“这里你不必再回来了!”
那个三十岁的女人对丁柠指着鼻子喊道,表情狰狞的模样让徐见肩头一耸,果然女人的脸比书翻得快,十分钟前还亲昵无比现在这才不到多久就一副杀父仇人一样。
丁柠没回话,而是默默收起地上被扔出的物件,都是一些水果以及一盒……唔,蛋糕?!
就在两人纠缠的时候,屋内跑出一个老妇人,她拉着丁柠又是哭又是道歉,丁柠似乎有些无奈,对着她笑笑。
那个女人还有些不饶人,旁边扯着一个小男孩哭唧唧,她仍然不管不顾的和丁柠理论。
“丁柠,要不是我妈看你爹娘死得早,可怜你,你现在早就不知道死在这社会哪个阴暗的角落了,你和我说这些狗屁没用的东西干什么?!”
听到这话,丁柠被刺激到了。
“我爸妈没有死!你不要乱讲!”
姑婆一手拉过丁柠,丁柠僵直着身体没转过来,就看到绪鞠一脸嫌恶看着她,“你爹妈要是没死干嘛留你们两个没白吃白喝的姐弟在我们家这么多年?!还是说不要你们了?”
她这问题让丁柠无从辩解,她梗着脖子差点爆出青筋,目光更是痛彻心扉。
绪鞠的话像一把刀,剜在她十几年前的伤口上,曾经是痛不欲生,现在是求死不能。
但她更是踩住她的痛点,多少个午夜梦回她都曾幻想过,她爸妈只是不要他们了,而并非真的离开他们。
绪鞠像攒了十几年的恶意般,恨不得一股脑儿都丢给她。
“瞧你们一个女孩子没女孩子的样子,一个男孩子没男孩子的样子,你觉得是我们家欠你们姐弟的吗?呸!”
她用极其羞辱的言辞讽刺着她,也更像是一股巨力而上的力量,托着她要拼命往人上人的位置走。
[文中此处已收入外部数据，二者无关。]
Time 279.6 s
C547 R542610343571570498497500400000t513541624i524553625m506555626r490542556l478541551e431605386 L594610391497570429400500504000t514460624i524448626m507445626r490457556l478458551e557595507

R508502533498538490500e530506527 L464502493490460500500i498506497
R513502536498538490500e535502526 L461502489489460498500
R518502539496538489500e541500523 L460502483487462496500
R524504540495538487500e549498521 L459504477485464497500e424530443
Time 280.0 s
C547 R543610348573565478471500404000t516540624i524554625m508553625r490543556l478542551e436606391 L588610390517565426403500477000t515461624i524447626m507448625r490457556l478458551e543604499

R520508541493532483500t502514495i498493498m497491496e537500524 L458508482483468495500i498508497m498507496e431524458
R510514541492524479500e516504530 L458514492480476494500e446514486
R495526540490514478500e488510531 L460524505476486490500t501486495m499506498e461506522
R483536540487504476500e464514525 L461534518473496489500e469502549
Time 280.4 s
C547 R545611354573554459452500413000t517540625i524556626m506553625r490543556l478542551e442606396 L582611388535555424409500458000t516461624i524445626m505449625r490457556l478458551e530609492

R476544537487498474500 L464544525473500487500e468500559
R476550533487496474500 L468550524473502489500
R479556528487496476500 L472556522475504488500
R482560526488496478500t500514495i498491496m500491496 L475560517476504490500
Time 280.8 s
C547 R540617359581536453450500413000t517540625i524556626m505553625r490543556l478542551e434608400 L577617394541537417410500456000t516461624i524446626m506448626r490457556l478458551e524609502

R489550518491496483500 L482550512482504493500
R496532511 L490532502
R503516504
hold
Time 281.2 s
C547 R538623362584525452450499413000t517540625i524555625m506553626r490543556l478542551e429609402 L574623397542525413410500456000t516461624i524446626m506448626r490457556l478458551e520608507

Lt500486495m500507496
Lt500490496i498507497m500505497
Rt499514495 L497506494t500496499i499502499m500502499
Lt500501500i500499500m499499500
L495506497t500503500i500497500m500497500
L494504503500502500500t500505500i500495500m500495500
可脱离掉虚假的幻想,她只是她,还是一个普通到不能再普通的女孩。
连肩负自己的未来都肩负不好,拿什么责无旁贷的去照顾别人?
她没有不切实际的梦想,更没有很深远的抱负,她只想照顾好弟弟照顾好自己也赡养好姑婆而已。
走出弄堂外,坐在也不知道是坐过多少精英的咖啡厅卡座上,她拿出手机,看着那条短信通知时,一直没流的泪瞬间崩溃。
“辞退通知:本公司员工丁柠女士,根据本公司与您签订的劳动合同第二条第七款的规定,决定终止合同,请您于2017年7月25日离开本公司,您的一切待遇按照合同规定办理。”